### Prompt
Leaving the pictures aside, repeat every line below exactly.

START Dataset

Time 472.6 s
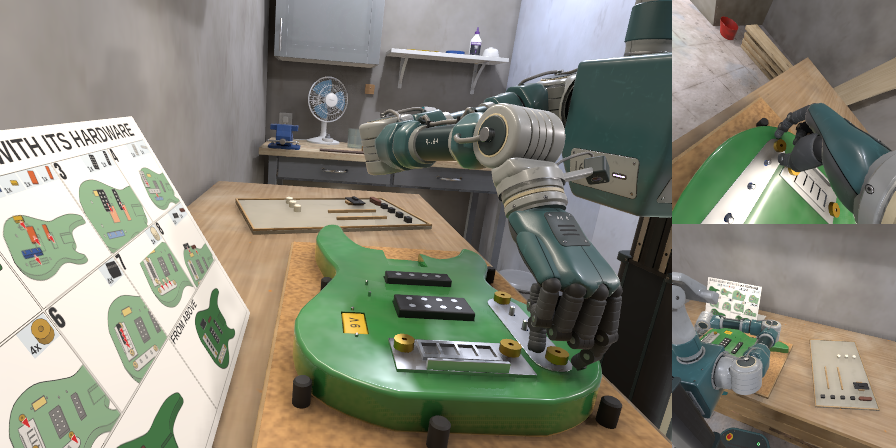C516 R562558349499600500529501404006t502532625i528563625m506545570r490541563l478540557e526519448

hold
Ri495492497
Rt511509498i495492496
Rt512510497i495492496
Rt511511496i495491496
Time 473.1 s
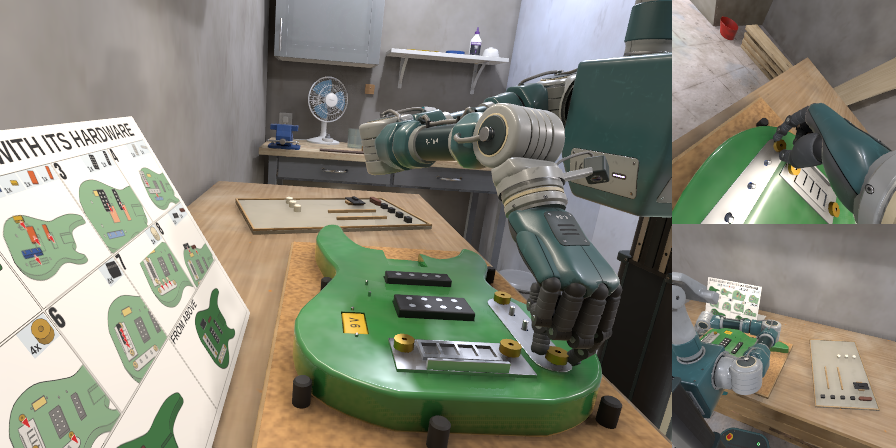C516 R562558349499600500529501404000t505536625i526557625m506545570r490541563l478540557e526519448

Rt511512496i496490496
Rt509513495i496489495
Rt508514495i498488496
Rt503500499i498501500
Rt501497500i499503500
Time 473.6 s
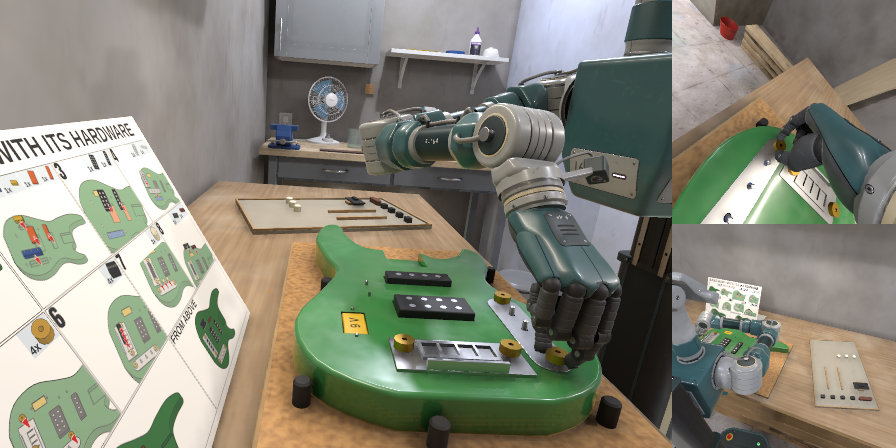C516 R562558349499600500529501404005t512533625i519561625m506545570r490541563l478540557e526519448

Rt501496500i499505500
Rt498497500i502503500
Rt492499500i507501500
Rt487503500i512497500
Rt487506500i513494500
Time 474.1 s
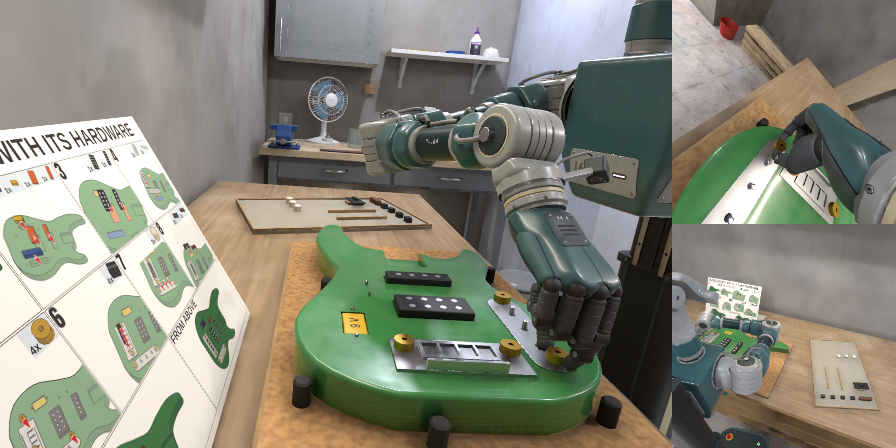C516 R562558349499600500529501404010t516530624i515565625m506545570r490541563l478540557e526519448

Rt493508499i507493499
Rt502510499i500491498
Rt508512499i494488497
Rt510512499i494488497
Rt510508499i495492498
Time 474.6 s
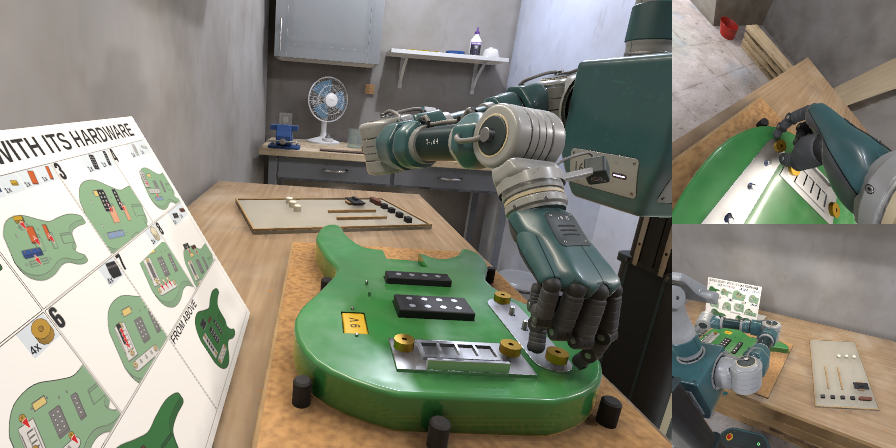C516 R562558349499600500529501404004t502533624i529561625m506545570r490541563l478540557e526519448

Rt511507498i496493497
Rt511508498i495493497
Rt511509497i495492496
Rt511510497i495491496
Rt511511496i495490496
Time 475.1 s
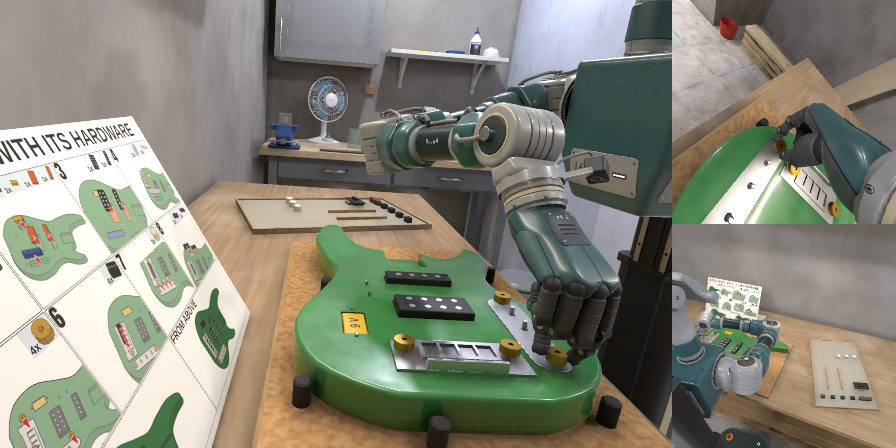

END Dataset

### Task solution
Time 472.6 s
C516 R562558349499600500529501404006t502532625i528563625m506545570r490541563l478540557e526519448

hold
Ri495492497
Rt511509498i495492496
Rt512510497i495492496
Rt511511496i495491496
Time 473.1 s
C516 R562558349499600500529501404000t505536625i526557625m506545570r490541563l478540557e526519448

Rt511512496i496490496
Rt509513495i496489495
Rt508514495i498488496
Rt503500499i498501500
Rt501497500i499503500
Time 473.6 s
C516 R562558349499600500529501404005t512533625i519561625m506545570r490541563l478540557e526519448

Rt501496500i499505500
Rt498497500i502503500
Rt492499500i507501500
Rt487503500i512497500
Rt487506500i513494500
Time 474.1 s
C516 R562558349499600500529501404010t516530624i515565625m506545570r490541563l478540557e526519448

Rt493508499i507493499
Rt502510499i500491498
Rt508512499i494488497
Rt510512499i494488497
Rt510508499i495492498
Time 474.6 s
C516 R562558349499600500529501404004t502533624i529561625m506545570r490541563l478540557e526519448

Rt511507498i496493497
Rt511508498i495493497
Rt511509497i495492496
Rt511510497i495491496
Rt511511496i495490496
Time 475.1 s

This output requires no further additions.